8.3 Axios: “A slew of reports finds a fresh reason for the chronic inability of American companies to fill skilled jobs: not a lack of skills, and hence a training-and-education crisis, but a surfeit of drug abuse, per the NYT’s Nelson Schwartz. Simply put, prime-working age Americans without a college diploma are often too drugged-out to get the best jobs. Opioids remain at high levels, but the surge in drug use is now heroin and the powerful contaminant fentanyl.”
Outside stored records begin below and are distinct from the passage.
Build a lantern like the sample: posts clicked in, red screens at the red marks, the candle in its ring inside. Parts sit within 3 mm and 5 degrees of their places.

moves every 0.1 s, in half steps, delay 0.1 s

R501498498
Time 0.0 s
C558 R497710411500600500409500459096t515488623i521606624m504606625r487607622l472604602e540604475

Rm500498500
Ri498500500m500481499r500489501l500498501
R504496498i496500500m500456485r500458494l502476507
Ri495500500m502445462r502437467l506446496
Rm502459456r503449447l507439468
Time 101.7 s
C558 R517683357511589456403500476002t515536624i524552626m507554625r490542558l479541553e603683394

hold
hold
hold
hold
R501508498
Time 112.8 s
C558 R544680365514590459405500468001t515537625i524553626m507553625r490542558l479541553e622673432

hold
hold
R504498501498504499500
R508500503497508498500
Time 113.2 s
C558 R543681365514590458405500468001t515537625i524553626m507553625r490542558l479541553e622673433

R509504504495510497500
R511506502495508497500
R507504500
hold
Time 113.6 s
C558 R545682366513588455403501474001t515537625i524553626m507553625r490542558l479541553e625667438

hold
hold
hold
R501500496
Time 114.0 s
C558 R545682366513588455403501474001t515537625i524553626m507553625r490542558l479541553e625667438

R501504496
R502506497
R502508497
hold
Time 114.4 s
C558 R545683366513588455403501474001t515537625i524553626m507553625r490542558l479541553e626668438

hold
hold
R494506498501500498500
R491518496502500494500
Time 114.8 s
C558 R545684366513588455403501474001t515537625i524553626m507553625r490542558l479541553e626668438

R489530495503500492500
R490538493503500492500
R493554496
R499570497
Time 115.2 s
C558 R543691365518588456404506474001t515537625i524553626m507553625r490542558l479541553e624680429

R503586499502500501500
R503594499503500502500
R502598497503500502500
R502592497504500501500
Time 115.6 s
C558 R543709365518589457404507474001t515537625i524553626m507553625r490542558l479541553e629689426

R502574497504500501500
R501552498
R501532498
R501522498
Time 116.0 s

8.2 Senator Jeff Flake in Conscience of a Conservative: “We now have a far-right press that too often deals in unreality and a White House that has brought the values of Robert Welch into the West Wing. As a certain kind of extremism is again ascendant in our ranks, we could do well to take a lesson from that earlier time. We must not condone it. We must not use it to frighten and exploit the base. We must condemn it, in no uncertain terms.” As an homage, Flake titled his book “Conscience of a Conservative” — the name of Goldwater’s seminal work. He mostly wrote the 140-page manifesto in secret. He did not even tell some of his advisers that he was working on it lest they try to talk him out of putting these ideas on paper. “I feel compelled to declare: This is not who we are,” the senator writes. “Too often, we observe the unfolding drama along with the rest of the country, passively, all but saying, ‘Someone should do something!’ without seeming to realize that that someone is us. … The question is: Will enough of us stand up and wrest it back before it is too late? Or will we just go along with it, for our many and varied reasons? Those are open and unresolved questions. … This is not an act of apostasy. This is an act of fidelity.”